Thank you for making it this far. Really. In order to get here, you’ve needed to turn a deaf ear to a whole clamour of competing demands for your attention, the notification chirrups of an entire petting zoo of apps hungry for your gaze. It can’t have been easy for you, and there’s still 500 words to go. Even better would be if you could see your way clear to ‘like’ my post, or validate it with retweets, maybe even post me to your Instagram story.

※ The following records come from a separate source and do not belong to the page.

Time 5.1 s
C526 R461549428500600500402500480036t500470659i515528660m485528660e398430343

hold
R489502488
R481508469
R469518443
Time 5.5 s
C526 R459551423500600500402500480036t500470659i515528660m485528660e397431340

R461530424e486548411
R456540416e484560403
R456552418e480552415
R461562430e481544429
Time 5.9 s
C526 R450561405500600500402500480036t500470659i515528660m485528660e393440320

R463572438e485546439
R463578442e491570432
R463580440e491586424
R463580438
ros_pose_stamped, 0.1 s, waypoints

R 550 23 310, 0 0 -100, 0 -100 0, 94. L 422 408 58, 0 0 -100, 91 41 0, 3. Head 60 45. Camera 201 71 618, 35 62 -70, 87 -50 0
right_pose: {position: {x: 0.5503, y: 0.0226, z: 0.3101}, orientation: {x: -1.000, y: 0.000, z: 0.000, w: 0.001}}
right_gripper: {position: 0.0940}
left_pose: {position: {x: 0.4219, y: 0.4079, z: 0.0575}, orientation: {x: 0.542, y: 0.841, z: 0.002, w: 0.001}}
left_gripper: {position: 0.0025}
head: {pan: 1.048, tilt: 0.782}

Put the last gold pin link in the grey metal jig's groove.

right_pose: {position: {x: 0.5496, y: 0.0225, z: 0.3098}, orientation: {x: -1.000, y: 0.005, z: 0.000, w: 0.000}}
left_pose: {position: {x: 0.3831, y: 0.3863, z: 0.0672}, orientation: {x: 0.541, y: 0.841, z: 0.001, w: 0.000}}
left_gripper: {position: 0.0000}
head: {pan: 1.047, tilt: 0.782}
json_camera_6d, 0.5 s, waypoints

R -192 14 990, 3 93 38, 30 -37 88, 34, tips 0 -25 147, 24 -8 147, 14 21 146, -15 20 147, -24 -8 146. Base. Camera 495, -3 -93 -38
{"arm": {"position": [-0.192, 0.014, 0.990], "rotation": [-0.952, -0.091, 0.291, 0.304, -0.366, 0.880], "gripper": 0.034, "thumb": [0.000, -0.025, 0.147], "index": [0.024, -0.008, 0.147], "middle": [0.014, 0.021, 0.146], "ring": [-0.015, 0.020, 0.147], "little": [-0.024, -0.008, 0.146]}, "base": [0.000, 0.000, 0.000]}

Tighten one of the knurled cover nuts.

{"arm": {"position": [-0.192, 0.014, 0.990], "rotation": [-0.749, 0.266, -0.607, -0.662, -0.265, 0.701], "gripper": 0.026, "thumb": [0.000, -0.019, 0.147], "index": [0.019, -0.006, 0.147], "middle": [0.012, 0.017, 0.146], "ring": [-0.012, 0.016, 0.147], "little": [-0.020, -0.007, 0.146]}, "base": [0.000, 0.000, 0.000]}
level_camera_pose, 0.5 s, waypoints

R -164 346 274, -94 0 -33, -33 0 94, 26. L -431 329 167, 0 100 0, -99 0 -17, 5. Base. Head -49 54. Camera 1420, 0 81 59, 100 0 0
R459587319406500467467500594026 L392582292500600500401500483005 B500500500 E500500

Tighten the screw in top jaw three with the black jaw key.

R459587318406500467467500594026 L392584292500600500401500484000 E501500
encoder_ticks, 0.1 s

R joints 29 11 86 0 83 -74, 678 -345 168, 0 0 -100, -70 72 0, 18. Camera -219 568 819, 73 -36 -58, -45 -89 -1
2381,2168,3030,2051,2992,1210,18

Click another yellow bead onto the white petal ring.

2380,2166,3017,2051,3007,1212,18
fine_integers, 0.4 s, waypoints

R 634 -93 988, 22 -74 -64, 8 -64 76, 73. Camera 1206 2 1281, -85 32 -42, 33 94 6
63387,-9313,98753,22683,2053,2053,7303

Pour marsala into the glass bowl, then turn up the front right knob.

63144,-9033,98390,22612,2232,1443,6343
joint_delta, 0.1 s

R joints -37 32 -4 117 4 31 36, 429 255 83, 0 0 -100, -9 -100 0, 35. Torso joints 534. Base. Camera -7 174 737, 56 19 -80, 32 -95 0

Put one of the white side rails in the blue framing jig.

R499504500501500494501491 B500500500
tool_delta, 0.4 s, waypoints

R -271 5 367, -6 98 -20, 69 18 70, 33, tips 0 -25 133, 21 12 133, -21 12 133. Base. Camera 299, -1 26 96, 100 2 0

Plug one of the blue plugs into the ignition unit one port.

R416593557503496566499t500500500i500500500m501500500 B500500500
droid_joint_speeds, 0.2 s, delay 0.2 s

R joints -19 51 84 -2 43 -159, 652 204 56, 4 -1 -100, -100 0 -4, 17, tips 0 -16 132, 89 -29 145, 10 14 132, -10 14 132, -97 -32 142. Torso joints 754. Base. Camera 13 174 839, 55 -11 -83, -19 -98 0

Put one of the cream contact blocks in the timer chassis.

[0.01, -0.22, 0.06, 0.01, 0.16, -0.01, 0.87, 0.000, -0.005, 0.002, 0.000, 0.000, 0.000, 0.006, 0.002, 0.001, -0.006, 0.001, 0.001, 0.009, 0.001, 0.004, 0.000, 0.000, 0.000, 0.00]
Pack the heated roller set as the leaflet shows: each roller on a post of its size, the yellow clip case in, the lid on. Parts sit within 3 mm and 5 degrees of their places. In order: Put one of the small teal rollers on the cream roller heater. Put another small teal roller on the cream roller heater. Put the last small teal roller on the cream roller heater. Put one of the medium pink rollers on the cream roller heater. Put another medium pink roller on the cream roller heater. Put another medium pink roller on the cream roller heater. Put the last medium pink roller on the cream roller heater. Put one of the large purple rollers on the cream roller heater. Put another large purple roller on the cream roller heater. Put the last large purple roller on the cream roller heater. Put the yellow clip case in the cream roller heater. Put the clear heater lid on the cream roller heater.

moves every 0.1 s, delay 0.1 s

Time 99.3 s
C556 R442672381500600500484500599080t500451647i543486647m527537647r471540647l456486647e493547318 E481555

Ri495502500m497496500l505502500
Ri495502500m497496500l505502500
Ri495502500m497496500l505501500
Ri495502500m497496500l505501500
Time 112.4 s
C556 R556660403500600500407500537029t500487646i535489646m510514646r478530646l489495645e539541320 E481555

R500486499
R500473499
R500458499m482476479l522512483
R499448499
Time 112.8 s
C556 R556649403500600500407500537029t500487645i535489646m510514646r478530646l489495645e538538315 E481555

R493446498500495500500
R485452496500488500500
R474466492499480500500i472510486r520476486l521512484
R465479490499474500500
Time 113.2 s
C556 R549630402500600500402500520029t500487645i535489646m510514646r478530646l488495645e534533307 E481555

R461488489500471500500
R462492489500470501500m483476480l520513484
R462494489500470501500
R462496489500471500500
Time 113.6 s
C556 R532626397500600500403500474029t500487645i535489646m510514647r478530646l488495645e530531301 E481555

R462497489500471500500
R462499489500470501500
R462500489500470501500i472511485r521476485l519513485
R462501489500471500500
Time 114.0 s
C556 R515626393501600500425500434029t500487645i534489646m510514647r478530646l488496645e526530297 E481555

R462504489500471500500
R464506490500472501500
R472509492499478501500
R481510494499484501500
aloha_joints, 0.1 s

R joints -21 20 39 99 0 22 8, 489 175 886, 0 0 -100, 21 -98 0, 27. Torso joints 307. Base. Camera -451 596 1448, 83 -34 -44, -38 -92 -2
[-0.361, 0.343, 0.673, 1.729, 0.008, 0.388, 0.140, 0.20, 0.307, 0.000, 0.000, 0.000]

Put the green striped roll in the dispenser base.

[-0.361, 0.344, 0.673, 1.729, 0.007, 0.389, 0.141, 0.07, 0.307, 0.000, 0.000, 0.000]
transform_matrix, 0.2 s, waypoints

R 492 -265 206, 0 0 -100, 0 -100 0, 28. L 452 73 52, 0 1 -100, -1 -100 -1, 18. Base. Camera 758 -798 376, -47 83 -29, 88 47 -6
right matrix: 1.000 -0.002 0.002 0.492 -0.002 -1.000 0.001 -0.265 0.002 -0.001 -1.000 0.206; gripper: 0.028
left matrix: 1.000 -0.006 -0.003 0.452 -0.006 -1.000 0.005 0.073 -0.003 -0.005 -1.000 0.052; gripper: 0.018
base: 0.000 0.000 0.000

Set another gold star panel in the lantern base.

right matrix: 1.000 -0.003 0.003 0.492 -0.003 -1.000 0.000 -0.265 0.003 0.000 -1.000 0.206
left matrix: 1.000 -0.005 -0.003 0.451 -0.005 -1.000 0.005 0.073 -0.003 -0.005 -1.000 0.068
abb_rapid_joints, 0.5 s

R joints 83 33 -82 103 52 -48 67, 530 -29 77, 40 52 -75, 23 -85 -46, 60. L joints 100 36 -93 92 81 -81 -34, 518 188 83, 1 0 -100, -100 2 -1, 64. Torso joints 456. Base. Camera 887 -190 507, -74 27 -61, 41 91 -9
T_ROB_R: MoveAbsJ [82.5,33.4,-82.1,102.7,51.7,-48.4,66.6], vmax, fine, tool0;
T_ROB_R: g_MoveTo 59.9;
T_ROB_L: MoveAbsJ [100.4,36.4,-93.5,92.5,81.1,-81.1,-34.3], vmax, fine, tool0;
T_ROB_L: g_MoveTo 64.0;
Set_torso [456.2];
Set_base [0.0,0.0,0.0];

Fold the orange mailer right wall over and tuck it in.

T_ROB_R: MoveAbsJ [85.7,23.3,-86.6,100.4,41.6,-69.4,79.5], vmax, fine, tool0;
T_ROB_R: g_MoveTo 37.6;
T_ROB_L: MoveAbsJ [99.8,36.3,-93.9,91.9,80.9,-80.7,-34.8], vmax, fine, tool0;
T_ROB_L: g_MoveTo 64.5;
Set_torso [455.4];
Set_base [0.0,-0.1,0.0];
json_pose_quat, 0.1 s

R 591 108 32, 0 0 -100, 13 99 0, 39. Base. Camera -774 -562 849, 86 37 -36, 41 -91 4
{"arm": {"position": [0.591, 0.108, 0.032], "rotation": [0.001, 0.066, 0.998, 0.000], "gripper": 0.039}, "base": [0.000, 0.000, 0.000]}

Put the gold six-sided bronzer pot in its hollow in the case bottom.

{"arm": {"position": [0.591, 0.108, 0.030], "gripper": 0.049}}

Sometimes it seems that we can only feel seen on the smallest of screens, seeking contentment through content and finding instead its restless antonym. Now, in fact, is the summer of our discontent, and Morys DaviesScreen Time, in which his debut collection (exhibited originally at Kerb) is given living room over three floors of Kelvin Street’s slender Saan1 galleries, takes a well-aimed swipe at its sources.

As serious as their subtext might be, the best of the pieces on show tend to marry a directness born of simplicity – Davies cites the minimalistic approach of Brian Eno as one of his inspirations – with a corresponding playfulness. A phone of the older school is encased in concrete, literalising its colloquial dismissal as a ‘brick’. Nor is this the only instance of Davies doubling down on definitions; even the exhibition’s title makes play with the screenprinting techniques he has used to produce many of the works.

A case in point is the triptych of iPhone cases, their carapaces overprinted with images of cockroaches, implying at one and the same time the kind of nuclear imperviousness that might in theory survive the species that manufactured them, as well as a transformation on a Kafkaesque scale, a reduction of homo sapiens to something less thinking and more insectile. By way of contrast, a human skeleton, laid out against a reflective surface, regards its own image with hypnotised complacency, mirrored in the screen of its handheld device. Naturally, it’s difficult to look at the piece without also seeing yourself.

Arguably the most fully-realised work, however, lies in wait on the top floor of the exhibition, like some dark flower in Manchester’s Saan1 attic. The most incisive of Davies‘ double-edged puns, Parent Of The Year suspends a mobile made from pastel-hued mobiles over the crib of an infant bearing more than a passing resemblance to Chucky, the possessed doll of the Child’s Play franchise. Wide awake, the child is incompletely pacified by the phone that has been pressed into its clutches like the 21st century equivalent of a dose of laudanum. The laughter it evokes is the humour of the gallows, one that sticks in the throat at the realisation that the hanging toy is not entirely unlike a noose.

It’s a jarring reminder of the metaphor of time being something to kill, and, by extension, of how a technology that promises symbiosis can suck away the waking hours like a leech. Insatiable, its hunger scrolls inexhaustibly on, wanting to see a reflection of some kind, because it has none of its own.

As a body of work, Screen Time feels like an act of resistance, an act of emancipation on behalf of all those who are slave to the algorithm.

Don’t forget to ‘like’ and ‘follow’.